In anticipation of the automated courtesy bump, I'll elaborate.
For example, take this scenario from another thread:
we have an association with 10 members, but in this case 5 men and 5 women. The association shall elect a board with 4 members, one chairperson, one vice chairperson, one secretary, and one treasurer. According to the statutes, the chairperson and the vice chairperson must have different sexes, and no person can uphold more than one of these four positions. There are no other restrictions of how the board can be composed
To enumerate the possible boards, suppose we think of column vectors with 3 entires. The entries aren't numbers, they are just symbols. An entry like \begin{pmatrix} x_2\\ M\\C \end{pmatrix}
has the interpretation that x_2 denotes particular individual, the M denotes he is male. The C indicates he is selected as the chairperson.

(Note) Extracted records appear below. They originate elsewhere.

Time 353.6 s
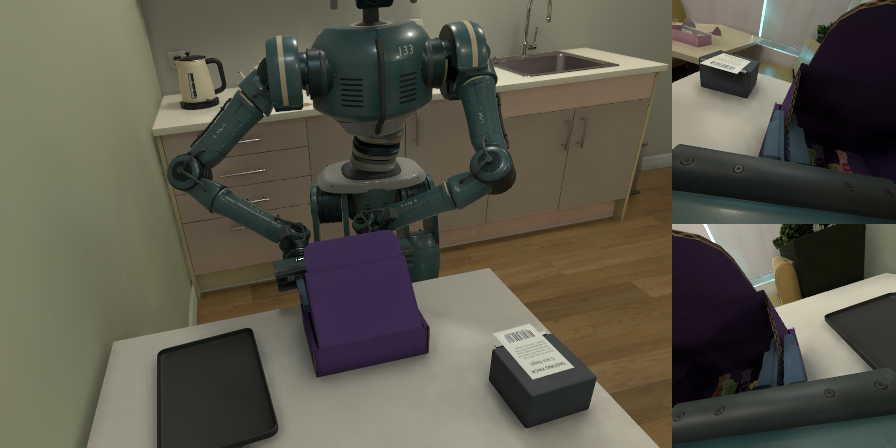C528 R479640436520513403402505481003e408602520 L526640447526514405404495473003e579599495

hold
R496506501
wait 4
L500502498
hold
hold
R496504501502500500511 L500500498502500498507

We try to represent the boards as terms in the symbolic multiplication (vector entry by vector entry):
\big( \begin{pmatrix} x_1 \\ M\\ C \end{pmatrix} + ...+ \begin{pmatrix} x_{10} \\ F \\ C \end{pmatrix} \big)

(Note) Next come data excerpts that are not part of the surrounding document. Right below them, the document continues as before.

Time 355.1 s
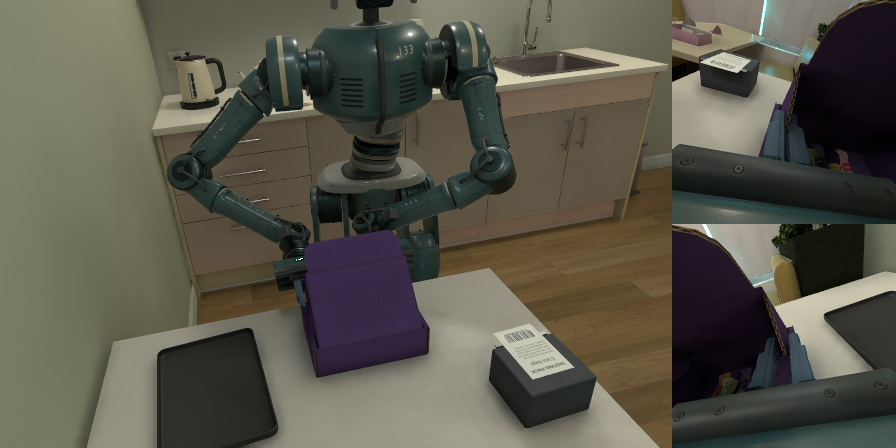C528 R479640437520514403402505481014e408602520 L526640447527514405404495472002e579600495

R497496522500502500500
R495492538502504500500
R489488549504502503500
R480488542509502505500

\big( \begin{pmatrix} x_1 \\ M\\ V \end{pmatrix} + ...+ \begin{pmatrix} x_{10} \\ F \\ V \end{pmatrix} \big)
\big( \begin{pmatrix} x_1 \\ M\\ S \end{pmatrix} + ...+ \begin{pmatrix} x_{10} \\ F \\ S \end{pmatrix} \big)
\big( \begin{pmatrix} x_1 \\ M\\ T \end{pmatrix} + ...+ \begin{pmatrix} x_{10} \\ F \\ T \end{pmatrix} \big)

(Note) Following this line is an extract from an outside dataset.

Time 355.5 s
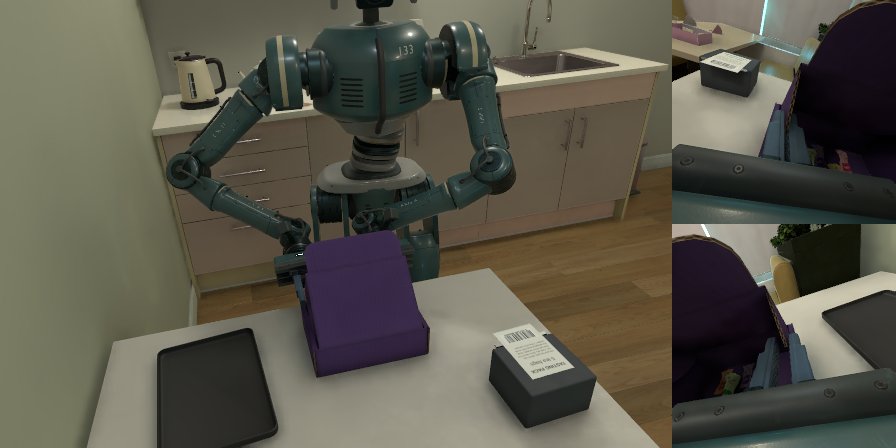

But this multiplication produces terms that represent illegal selections such as
\begin{pmatrix} x_1 x_5 x_6 x_6 \\ M M F F \\ C V S T\end{pmatrix}
which has the flaws that member x_6 holds two offices and the chairperson (C) and vice chairperson (V) have the same gender.
To rectify this, we could stipulate that the symbols come from some algebraic structure that makes the illegal combinations equal to a kind of zero ( or "unity" or anything that makes them conveniently distinguishable as illegal). For example, we could say that x_i^2 = 0 and
\begin{pmatrix} x_i x_j \\ M^2 \\ CV \end{pmatrix} = \begin{pmatrix} x_i x_j \\ F^2 \\ CV \end{pmatrix} = \begin{pmatrix} 0 \\ 0 \\ 0 \end{pmatrix}
and further any column vector with a 0 entry is equivalent to a column vector of all zeroes.
Rather than such ad hoc stipulations, it would be nice to find a construction using well known mathematical structures where the stipulations are properties of the structures.